All workouts require just a kettlebell, dumbbell or can be done with bodyweight. Before starting this workout, please read our disclaimer here to ensure your safety and understanding of the risks involved.

FORCE CODE – Relentless Circuit

Date: 8 August 2025

Duration: 48 minutes

Focus: Full-body strength, power, and endurance

Equipment: Dumbbells, kettlebell, bodyweight, mat



⚡ POWER-UP MOBILITY

1. Arm circles (1 min) – Video

2. High knees (1 min) – Video

3. Leg Swings (1 min) – Video

4. Walkouts (1 min) – Video

5. Lateral lunge to reverse lunge flow (1 min) – Video



💥 HARDLINE MAIN ENGINE

Format: Circuit

Instructions: 3 rounds – 45 sec work, 20 sec rest, 1 min rest between rounds

• Kettlebell goblet squats (45 sec) – Video

• Push-ups (45 sec) – Video

• Dumbbell renegade rows (45 sec) – Video

• Bodyweight skater hops (45 sec) – Video

• Hollow body hold (45 sec) – Video



🔓 ADVANCED ASSAULT TIER (OPTIONAL)

*This section is optional.

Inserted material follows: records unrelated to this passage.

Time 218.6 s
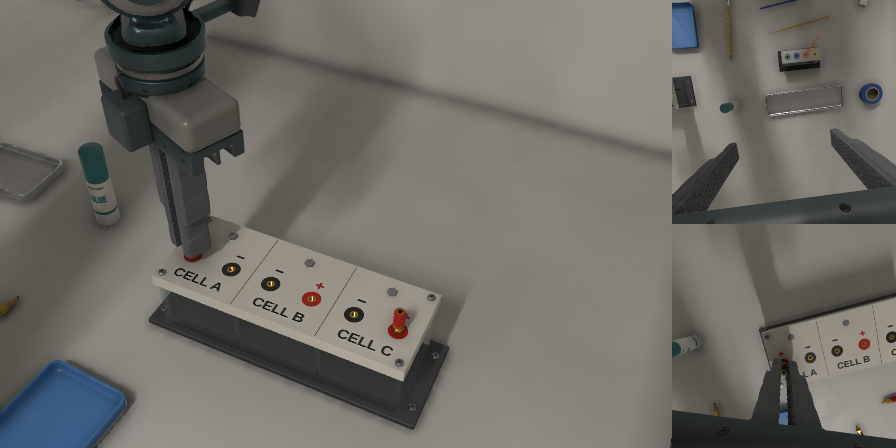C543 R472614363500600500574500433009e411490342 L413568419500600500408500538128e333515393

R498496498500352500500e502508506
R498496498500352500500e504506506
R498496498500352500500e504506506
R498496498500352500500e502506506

For advanced users ready for a true test.*

Instructions: Complete 2 rounds, 40 sec work each, 15 sec rest

• Kettlebell clean + press (10 reps/side) – Video

• Jump squats (40 sec) – Video

• Burpee to push-up (40 sec) – Video



🚀 FINAL BURNOUT

Format: Core Circuit – 2 rounds, no rest

• V-Ups (40 sec) – Video

• Plank jacks (40 sec) – Video

*Repeat core circuit once*



🧘 SYSTEM RECOVERY FLOW

1. Standing quad stretch (45 sec/side) – Video

2. Hamstring stretch (1 min) – Video

3. Chest opener stretch (1 min) – Video

4. Child's pose (1 min) – Video



🎯 Focus & Benefits

This relentless circuit pushes your strength, coordination, and stamina to the edge while forging a powerful core and elevating full-body athleticism.



💡 Pro Tip

Power doesn’t just come from muscle—it’s built from refusing to quit when your mind says “enough.” Focus on every rep and let your grit carry you through.